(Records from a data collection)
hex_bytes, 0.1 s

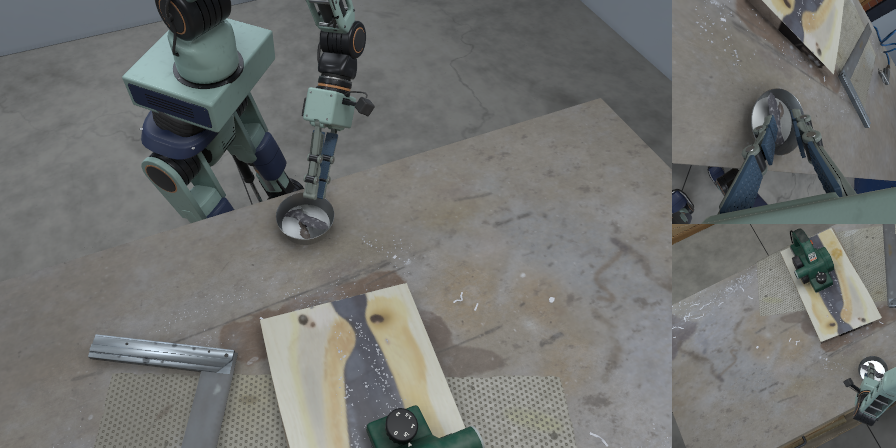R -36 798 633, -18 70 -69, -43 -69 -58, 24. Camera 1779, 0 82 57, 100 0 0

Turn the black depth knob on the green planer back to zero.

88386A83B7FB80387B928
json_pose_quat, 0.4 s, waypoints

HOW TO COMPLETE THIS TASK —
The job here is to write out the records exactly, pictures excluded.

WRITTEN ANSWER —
hex_bytes, 0.1 s

R -36 798 633, -18 70 -69, -43 -69 -58, 24. Camera 1779, 0 82 57, 100 0 0

Turn the black depth knob on the green planer back to zero.

88386A83B7FB80387B928
json_pose_quat, 0.4 s, waypoints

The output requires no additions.